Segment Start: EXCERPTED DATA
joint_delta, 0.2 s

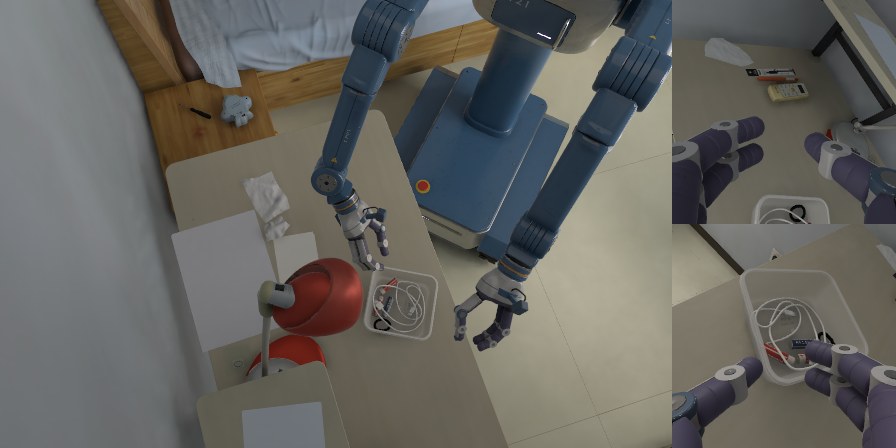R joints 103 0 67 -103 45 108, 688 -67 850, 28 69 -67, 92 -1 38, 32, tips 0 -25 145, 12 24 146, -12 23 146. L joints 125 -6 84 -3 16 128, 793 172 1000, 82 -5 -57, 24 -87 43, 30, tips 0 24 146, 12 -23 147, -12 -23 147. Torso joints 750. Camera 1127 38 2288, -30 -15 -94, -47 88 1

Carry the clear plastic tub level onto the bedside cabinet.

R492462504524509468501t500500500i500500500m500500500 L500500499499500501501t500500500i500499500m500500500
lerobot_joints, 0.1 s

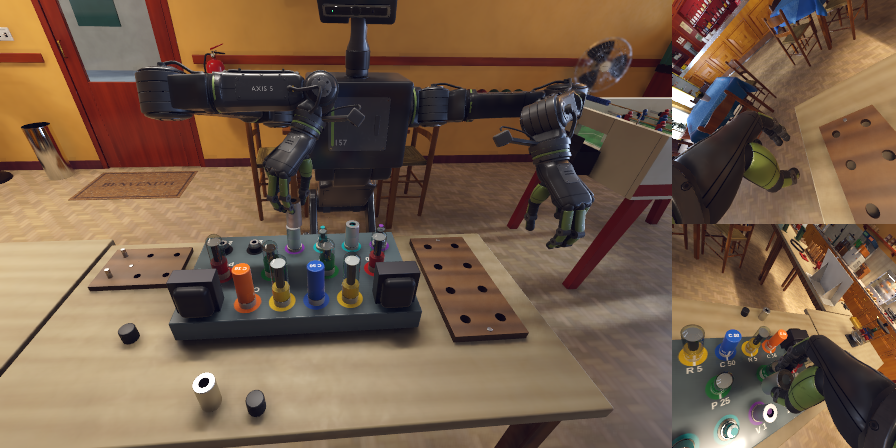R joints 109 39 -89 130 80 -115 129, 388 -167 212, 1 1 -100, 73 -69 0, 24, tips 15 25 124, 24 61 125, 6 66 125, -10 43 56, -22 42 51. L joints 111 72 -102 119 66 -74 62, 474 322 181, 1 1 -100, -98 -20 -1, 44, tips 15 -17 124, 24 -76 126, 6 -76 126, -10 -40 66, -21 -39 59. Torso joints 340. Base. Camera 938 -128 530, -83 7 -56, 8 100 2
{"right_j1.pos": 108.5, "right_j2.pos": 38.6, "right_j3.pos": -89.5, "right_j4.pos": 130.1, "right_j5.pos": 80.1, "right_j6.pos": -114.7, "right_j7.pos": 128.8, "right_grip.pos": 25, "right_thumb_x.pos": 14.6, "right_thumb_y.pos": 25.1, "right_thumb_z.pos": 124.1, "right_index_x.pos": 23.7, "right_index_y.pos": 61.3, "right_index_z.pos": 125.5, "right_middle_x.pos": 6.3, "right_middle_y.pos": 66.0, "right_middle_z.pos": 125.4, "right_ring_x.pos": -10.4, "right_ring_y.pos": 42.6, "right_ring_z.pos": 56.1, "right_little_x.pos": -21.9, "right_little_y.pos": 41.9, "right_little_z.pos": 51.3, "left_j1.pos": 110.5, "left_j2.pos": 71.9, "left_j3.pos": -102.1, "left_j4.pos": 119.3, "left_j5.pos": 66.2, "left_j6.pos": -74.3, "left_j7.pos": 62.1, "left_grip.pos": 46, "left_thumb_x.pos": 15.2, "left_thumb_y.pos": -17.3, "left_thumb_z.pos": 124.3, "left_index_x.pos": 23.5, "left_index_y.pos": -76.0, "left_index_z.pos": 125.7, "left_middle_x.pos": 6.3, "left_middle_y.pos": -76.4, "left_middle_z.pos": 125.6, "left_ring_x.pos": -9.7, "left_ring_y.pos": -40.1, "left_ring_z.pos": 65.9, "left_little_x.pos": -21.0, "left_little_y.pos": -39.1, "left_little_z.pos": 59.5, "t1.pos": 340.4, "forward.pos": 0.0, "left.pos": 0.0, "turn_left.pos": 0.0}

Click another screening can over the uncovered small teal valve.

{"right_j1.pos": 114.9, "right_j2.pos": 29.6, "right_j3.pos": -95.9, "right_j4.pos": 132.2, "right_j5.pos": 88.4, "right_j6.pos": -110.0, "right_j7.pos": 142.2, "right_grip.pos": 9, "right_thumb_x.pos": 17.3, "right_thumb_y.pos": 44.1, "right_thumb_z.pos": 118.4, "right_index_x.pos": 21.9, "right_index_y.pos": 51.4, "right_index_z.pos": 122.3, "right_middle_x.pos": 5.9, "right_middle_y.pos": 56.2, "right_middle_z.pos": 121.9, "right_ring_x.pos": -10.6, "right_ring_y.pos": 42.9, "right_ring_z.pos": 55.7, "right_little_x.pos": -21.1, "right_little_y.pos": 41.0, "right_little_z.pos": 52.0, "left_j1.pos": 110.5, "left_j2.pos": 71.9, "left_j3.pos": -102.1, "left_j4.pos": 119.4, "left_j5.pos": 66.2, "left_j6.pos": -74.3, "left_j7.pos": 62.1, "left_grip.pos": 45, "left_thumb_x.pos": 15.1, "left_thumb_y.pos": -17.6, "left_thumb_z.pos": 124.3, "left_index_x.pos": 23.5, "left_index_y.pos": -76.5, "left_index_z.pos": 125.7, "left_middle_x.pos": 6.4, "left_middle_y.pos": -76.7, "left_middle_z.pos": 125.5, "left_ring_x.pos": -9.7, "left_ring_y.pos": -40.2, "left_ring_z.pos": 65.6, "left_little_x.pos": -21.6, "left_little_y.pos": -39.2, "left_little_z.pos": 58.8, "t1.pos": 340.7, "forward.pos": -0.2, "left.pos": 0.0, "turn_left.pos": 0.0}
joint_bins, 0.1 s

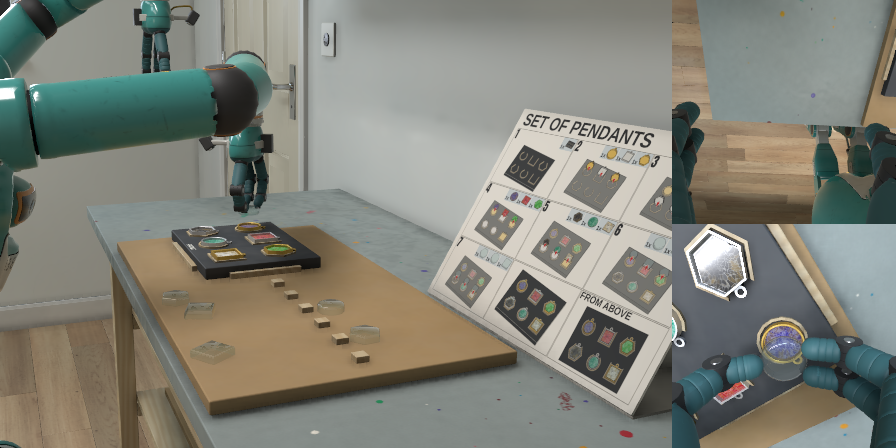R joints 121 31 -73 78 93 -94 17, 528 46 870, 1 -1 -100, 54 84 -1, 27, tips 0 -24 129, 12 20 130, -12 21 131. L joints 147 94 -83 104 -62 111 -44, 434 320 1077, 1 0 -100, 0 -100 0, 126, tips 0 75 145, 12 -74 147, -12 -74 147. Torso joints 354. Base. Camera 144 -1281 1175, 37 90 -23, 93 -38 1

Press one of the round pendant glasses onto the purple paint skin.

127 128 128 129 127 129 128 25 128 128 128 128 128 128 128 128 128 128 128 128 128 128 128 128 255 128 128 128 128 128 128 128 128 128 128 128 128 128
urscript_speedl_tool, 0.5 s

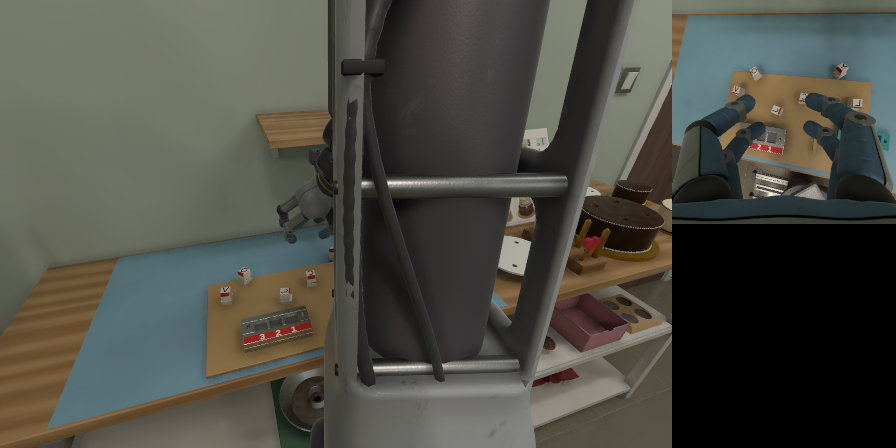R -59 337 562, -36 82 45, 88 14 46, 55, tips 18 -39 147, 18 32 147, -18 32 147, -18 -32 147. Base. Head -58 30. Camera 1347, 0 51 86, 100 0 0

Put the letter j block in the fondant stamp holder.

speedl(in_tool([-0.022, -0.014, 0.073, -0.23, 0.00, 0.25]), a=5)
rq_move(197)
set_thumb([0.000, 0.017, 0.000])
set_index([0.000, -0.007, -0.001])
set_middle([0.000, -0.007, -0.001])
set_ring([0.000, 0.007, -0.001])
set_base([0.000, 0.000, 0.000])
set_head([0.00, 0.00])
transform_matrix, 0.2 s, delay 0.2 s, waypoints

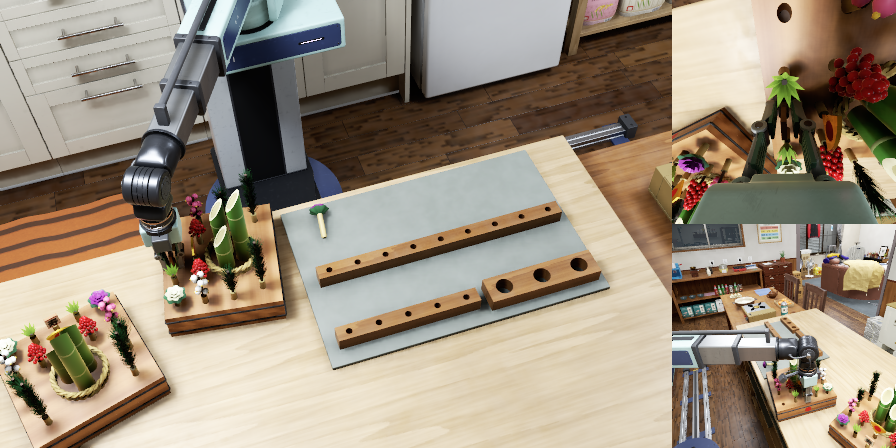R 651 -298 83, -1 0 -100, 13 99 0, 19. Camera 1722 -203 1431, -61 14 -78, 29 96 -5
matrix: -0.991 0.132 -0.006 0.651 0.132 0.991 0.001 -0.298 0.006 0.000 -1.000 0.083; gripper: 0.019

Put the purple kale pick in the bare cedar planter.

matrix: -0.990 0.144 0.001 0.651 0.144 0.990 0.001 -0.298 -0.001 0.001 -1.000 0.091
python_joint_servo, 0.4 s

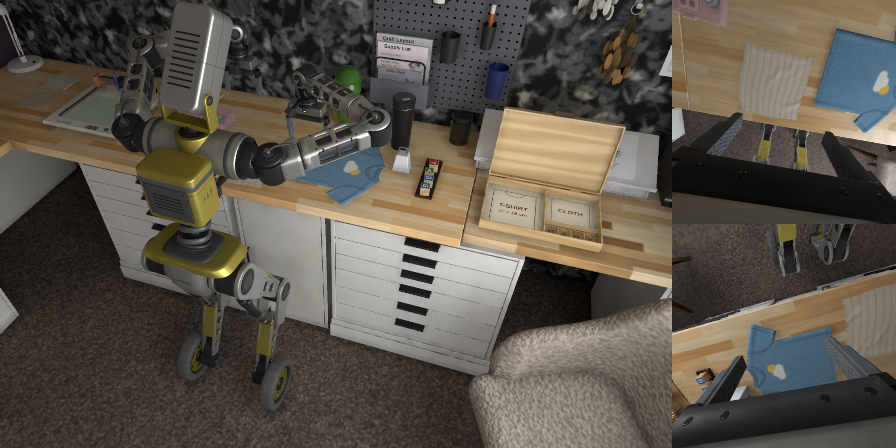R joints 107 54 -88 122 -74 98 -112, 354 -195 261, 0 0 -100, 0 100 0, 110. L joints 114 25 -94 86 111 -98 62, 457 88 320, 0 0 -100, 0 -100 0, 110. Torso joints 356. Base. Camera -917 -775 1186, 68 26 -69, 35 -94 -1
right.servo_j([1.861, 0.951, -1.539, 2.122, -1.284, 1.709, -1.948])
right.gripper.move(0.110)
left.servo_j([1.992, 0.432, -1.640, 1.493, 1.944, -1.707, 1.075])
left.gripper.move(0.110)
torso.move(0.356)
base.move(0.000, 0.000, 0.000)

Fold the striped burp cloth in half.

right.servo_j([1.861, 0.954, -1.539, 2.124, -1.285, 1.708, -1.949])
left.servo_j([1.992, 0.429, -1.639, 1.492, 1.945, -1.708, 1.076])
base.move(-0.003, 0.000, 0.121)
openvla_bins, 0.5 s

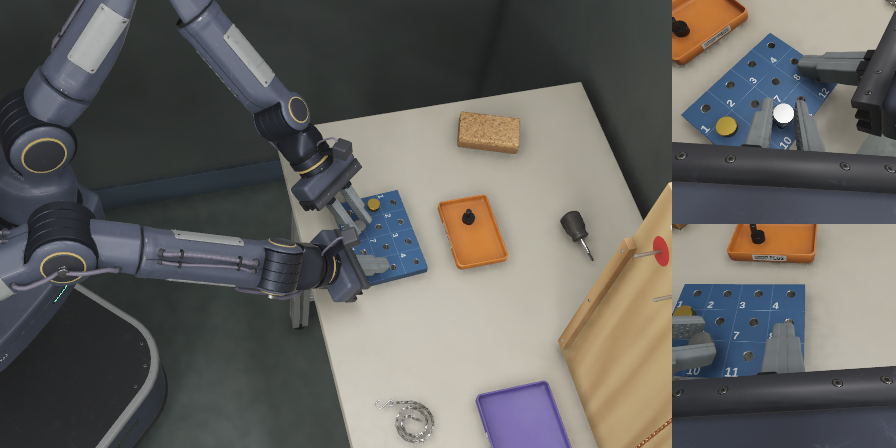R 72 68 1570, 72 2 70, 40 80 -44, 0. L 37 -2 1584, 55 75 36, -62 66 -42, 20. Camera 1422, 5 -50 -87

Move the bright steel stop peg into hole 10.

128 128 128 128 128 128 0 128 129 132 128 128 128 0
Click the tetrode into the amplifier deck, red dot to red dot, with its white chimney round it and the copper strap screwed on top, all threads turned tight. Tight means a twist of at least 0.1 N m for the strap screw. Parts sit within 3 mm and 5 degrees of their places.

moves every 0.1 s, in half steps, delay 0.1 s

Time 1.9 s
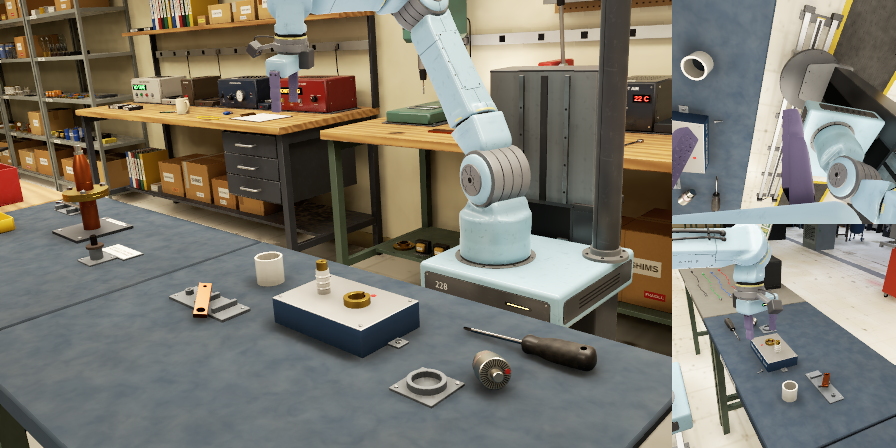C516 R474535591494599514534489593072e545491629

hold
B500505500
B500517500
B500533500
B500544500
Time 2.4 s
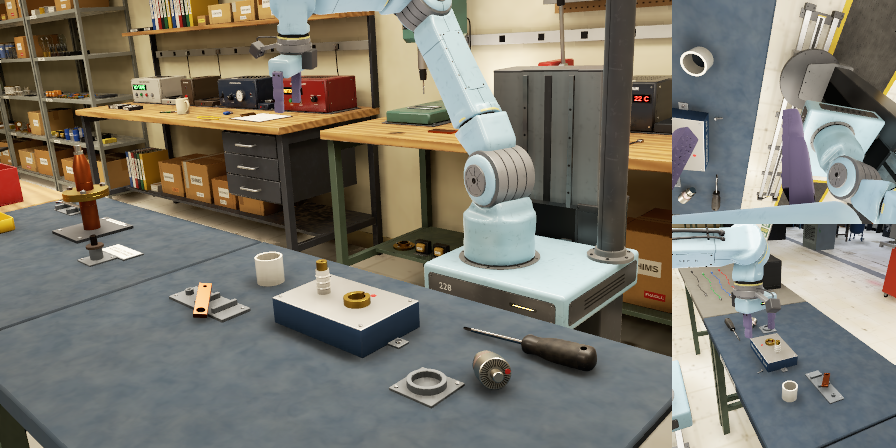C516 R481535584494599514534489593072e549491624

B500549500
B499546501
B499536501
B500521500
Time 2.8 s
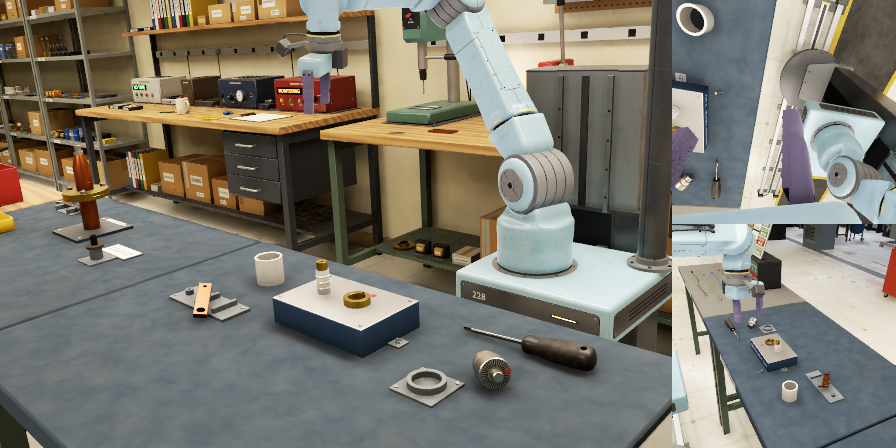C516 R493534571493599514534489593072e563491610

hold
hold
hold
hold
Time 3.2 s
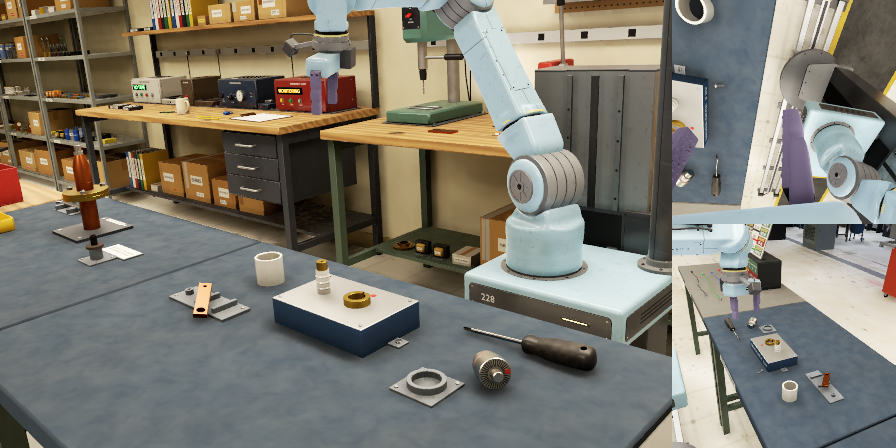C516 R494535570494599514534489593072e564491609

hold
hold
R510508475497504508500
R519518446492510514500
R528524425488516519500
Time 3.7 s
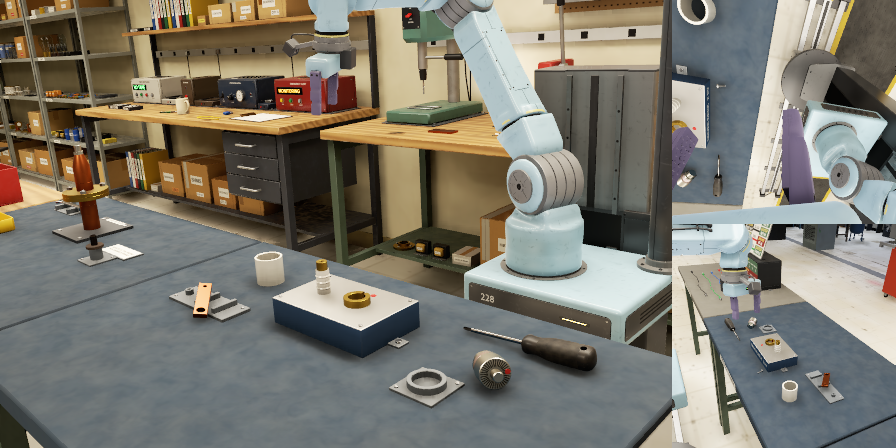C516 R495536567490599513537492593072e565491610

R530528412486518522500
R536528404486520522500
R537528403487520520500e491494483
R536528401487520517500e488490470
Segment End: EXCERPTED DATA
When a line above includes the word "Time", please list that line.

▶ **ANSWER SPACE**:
Time 1.9 s
Time 2.4 s
Time 2.8 s
Time 3.2 s
Time 3.7 s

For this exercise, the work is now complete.